Jerry Sanson
Louisiana Maneuvers and Military Museum
May 2026

The Louisiana Maneuvers and Military Museum includes copies of LIFE magazine from the World War II years in the Home Front exhibit because it was a major source of news and pictures about the war that kept members of many households informed about war progress. It was a major icon during the early 1940s, reportedly reaching an audience of about 22.5 million people per week.
The original Life magazine dated to 1883 and was devoted to humor. It had fallen on hard times and a circulation of about 70,000 when Henry Robinson Luce, owner and publisher of TIME magazine, bought the rights to the name in 1936.
Luce did not intend to continue publishing a languishing humor magazine but instead envisioned turning it into a new journalism format later called photojournalism. The new LIFE debuted on November 23, 1936. While TIME continued to publish explanatory articles heavy on words and concepts, LIFE published photographs that illustrated the appearance of e events and the people who made them happen. Photographers such as Margaret Bourke-White, Alfred Eisenstaedt, Peter Stackpole, Thomas McAvoy, and Carl Mydans, among others, made sure that the magazine had a wide range of photos to publish.
LIFE served as a primary chronicle of World War II for households across the country. Its staff photographers accompanied troops in all theaters of the war, and their photographs gave readers a detailed vision of the conflict. Many people shaped their understanding of the war from pictures they saw in the magazine. It is estimated the during the 1940s, LIFE reached 21% of the American population aged over ten years or older, or about 22.5 million people with each weekly issue. Many people formed their vision and understanding of the war from the pictures they saw in LIFE. The understanding of the war that we have even today is still based on some of the scenes captured through a LIFE photographer’s lens.
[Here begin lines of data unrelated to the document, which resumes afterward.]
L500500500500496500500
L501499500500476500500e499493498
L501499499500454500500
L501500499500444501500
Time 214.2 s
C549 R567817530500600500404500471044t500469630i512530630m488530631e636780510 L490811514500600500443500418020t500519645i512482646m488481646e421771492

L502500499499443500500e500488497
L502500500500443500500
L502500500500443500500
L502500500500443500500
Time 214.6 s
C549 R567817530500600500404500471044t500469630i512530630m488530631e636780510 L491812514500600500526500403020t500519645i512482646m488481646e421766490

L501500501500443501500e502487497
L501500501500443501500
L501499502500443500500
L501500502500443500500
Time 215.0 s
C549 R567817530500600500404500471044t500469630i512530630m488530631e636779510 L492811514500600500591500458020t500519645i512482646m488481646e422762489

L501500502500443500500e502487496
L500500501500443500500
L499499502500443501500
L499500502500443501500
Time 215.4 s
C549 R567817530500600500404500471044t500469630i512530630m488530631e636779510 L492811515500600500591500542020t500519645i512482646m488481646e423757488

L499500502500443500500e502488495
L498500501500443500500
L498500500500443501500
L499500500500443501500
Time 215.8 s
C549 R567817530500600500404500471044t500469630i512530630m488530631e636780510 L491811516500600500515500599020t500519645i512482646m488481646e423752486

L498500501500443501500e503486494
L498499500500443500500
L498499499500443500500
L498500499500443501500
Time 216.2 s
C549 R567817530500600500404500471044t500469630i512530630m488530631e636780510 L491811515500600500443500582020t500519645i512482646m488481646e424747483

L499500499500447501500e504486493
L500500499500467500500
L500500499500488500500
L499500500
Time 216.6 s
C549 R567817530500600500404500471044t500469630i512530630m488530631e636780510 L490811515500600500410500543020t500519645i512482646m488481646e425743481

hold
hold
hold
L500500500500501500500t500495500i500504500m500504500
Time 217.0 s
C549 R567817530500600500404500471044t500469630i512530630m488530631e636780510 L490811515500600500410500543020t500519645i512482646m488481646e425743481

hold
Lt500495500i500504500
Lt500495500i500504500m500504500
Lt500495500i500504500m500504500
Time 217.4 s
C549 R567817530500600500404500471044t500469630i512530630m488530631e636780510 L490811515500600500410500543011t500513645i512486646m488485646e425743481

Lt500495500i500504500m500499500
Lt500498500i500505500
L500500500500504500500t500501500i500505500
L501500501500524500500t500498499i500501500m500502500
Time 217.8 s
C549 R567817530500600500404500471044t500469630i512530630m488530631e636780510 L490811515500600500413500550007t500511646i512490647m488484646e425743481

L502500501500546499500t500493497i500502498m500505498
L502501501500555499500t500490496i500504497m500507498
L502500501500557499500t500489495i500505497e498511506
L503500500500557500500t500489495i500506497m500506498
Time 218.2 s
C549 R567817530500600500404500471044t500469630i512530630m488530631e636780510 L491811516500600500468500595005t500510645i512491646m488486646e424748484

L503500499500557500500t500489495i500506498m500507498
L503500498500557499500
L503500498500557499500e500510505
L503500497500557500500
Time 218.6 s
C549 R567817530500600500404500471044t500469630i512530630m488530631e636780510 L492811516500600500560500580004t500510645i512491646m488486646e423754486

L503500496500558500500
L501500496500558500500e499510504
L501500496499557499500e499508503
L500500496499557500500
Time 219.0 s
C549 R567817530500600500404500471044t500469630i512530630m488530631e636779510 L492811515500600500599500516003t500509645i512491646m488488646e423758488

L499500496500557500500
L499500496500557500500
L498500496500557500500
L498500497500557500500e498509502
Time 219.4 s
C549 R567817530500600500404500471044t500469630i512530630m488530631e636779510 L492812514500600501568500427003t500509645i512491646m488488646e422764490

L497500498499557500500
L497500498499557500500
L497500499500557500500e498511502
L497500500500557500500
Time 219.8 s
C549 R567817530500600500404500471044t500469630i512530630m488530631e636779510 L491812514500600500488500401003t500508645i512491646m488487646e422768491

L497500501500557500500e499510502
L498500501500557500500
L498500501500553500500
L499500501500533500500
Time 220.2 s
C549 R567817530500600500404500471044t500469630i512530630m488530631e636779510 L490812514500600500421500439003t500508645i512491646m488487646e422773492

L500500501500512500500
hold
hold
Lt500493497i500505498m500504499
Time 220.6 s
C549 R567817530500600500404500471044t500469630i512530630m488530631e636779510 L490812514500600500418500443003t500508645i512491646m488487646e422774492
Henry Luce maintained when he announced his plans for a new magazine in 1936 that he intended to give his readers the ability “To see life; to see the world; to eyewitness great events; to see strange things—machines, armies, multitudes, shadows in the jungle, and on the moon; to see man’s work—his paintings, towers, and discoveries; to see things thousands of miles away; things hidden behinds walls and within rooms; things dangerous to come to; the women that men love and many children; to see and take pleasure in seeing; to see and be amazed; to see and be instructed.” His creation achieved his goals with peak performance that seemed perfectly suited to report on World War II.